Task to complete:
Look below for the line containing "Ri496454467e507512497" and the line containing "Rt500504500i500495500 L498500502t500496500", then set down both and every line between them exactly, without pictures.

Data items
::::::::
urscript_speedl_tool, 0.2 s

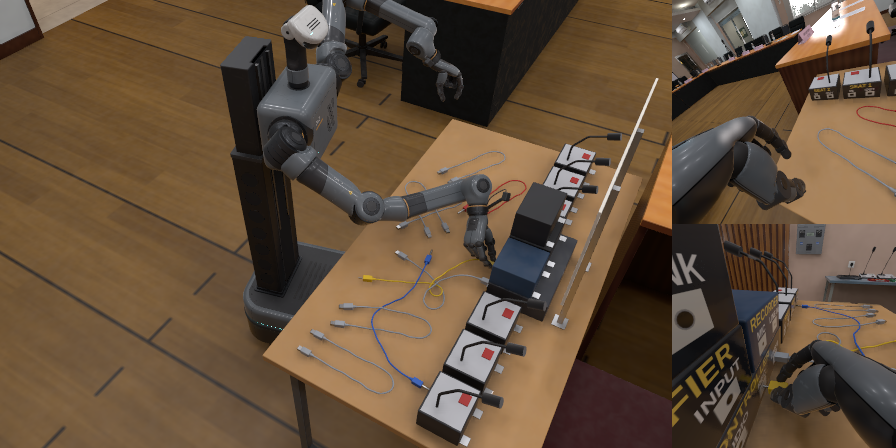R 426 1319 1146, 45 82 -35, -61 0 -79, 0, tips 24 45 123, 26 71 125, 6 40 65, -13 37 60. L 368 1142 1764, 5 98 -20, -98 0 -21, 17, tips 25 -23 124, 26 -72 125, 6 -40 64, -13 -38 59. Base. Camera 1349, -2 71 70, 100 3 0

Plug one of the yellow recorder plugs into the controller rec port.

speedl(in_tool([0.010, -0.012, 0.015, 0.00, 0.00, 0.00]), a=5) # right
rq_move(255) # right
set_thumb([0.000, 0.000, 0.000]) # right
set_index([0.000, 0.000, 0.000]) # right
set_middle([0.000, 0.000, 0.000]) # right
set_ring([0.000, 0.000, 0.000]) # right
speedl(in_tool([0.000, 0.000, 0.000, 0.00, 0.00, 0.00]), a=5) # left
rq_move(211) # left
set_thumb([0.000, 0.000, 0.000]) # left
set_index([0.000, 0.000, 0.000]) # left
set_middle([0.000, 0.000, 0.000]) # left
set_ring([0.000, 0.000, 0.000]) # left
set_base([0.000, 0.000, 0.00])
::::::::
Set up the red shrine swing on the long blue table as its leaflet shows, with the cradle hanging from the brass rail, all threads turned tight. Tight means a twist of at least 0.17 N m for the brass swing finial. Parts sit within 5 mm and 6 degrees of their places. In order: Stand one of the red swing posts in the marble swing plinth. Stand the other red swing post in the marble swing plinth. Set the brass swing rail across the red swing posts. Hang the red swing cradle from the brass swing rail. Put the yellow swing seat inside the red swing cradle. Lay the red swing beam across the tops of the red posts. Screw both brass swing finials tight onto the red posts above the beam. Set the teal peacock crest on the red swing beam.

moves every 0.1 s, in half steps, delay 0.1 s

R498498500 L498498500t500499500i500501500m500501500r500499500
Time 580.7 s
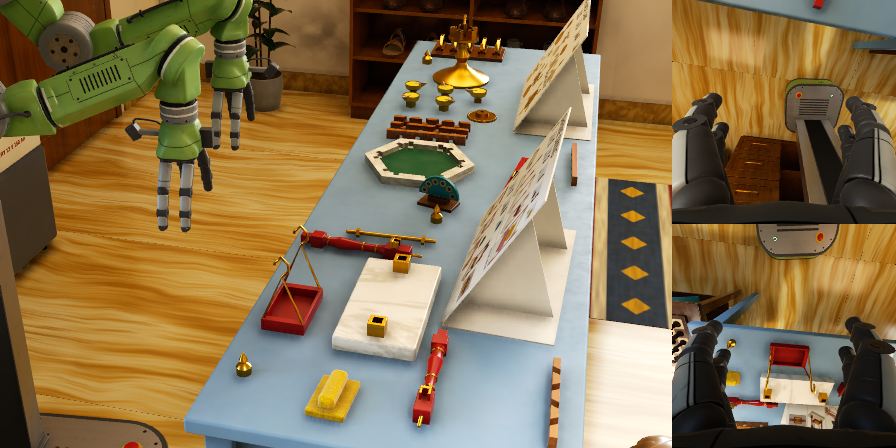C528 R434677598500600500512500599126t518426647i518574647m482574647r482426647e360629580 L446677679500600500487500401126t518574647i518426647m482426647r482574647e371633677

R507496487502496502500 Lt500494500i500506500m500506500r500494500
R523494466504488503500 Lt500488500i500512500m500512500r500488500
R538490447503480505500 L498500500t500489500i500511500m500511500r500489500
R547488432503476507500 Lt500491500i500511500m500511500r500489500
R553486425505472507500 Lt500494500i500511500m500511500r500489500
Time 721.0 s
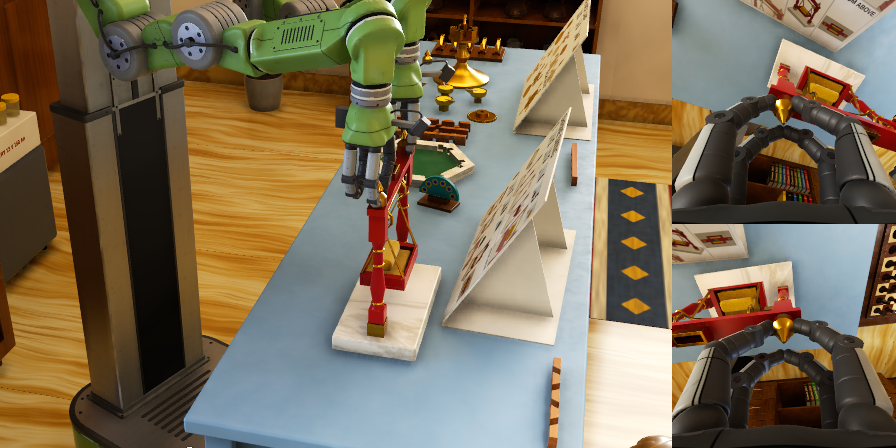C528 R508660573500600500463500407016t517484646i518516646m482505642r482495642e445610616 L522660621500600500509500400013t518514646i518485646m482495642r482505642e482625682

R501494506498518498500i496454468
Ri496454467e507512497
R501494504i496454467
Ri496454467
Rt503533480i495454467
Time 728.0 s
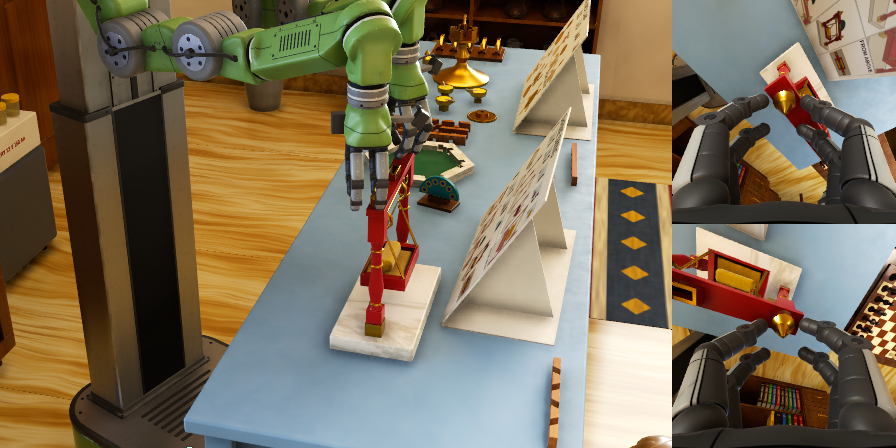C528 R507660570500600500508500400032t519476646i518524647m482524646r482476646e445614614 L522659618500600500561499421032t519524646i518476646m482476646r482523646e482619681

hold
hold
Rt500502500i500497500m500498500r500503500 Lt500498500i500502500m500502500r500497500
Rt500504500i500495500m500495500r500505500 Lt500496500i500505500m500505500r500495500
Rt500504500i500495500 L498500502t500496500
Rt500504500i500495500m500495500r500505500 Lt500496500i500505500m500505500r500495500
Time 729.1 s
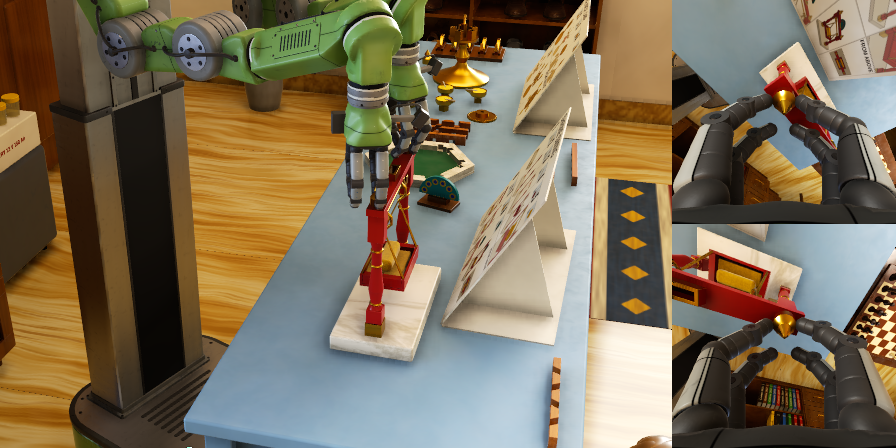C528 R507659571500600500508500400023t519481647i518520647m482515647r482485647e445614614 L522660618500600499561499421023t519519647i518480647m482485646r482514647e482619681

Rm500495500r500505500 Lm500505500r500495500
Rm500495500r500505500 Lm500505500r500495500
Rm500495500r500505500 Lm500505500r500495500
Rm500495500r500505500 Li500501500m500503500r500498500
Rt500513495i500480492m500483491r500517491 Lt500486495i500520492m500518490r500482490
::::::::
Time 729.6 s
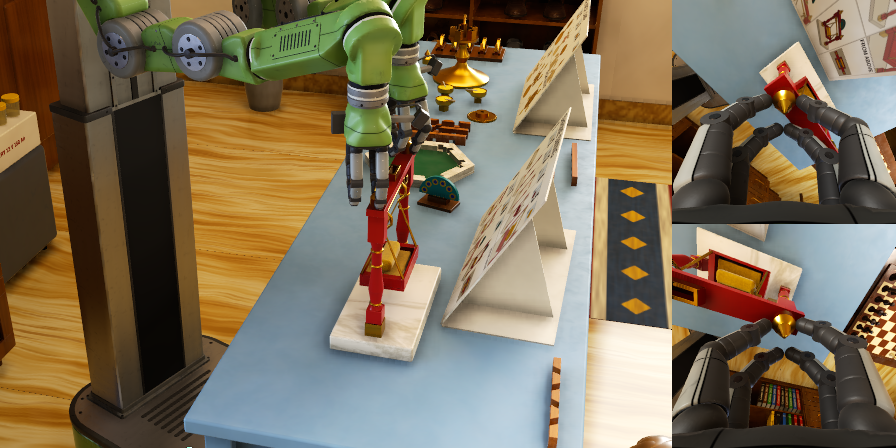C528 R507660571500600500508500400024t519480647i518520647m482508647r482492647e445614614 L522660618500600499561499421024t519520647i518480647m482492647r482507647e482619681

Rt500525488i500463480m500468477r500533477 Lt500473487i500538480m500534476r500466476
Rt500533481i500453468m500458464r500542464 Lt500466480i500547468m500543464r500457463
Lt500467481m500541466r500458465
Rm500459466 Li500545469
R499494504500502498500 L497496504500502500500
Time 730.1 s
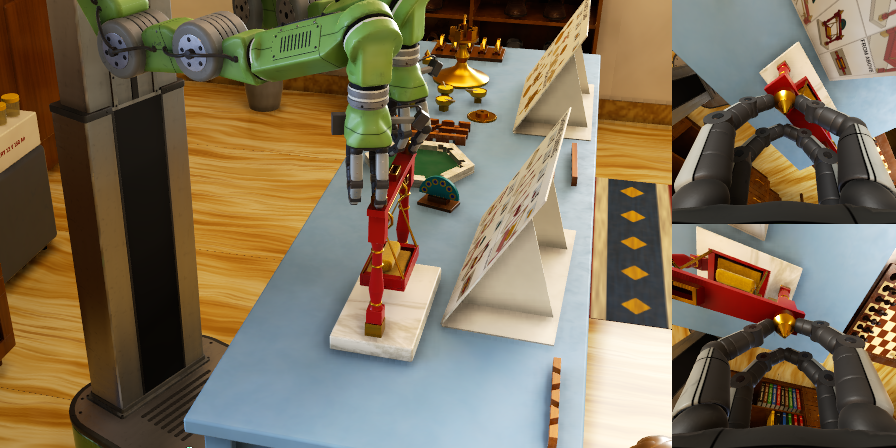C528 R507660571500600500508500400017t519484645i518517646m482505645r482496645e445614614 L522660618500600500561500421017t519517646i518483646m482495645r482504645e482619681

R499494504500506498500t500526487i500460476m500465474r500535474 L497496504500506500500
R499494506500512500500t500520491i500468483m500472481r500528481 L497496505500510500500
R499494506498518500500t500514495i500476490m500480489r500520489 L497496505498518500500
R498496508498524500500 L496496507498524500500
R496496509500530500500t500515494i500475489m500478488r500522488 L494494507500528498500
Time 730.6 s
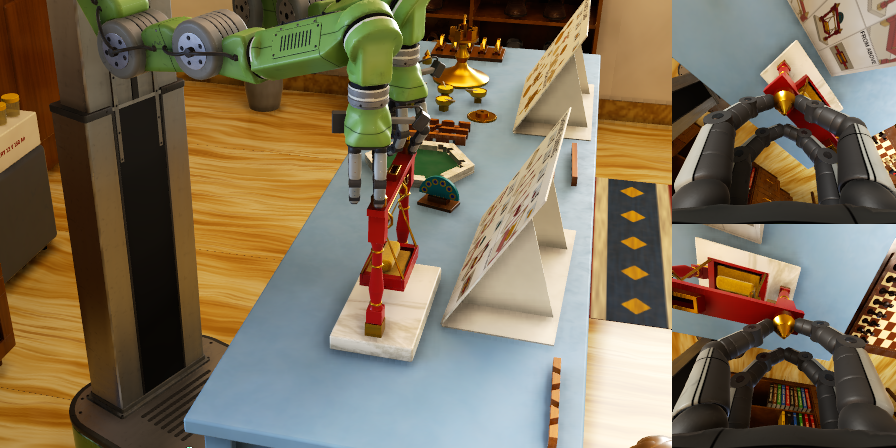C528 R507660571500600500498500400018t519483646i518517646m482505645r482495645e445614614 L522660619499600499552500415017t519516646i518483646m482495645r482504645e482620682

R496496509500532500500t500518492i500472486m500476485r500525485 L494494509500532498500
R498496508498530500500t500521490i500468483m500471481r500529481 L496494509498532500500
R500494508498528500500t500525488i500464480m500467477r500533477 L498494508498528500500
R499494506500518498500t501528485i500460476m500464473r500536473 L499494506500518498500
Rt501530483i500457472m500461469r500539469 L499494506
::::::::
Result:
Ri496454467e507512497
R501494504i496454467
Ri496454467
Rt503533480i495454467
Time 728.0 s
C528 R507660570500600500508500400032t519476646i518524647m482524646r482476646e445614614 L522659618500600500561499421032t519524646i518476646m482476646r482523646e482619681

hold
hold
Rt500502500i500497500m500498500r500503500 Lt500498500i500502500m500502500r500497500
Rt500504500i500495500m500495500r500505500 Lt500496500i500505500m500505500r500495500
Rt500504500i500495500 L498500502t500496500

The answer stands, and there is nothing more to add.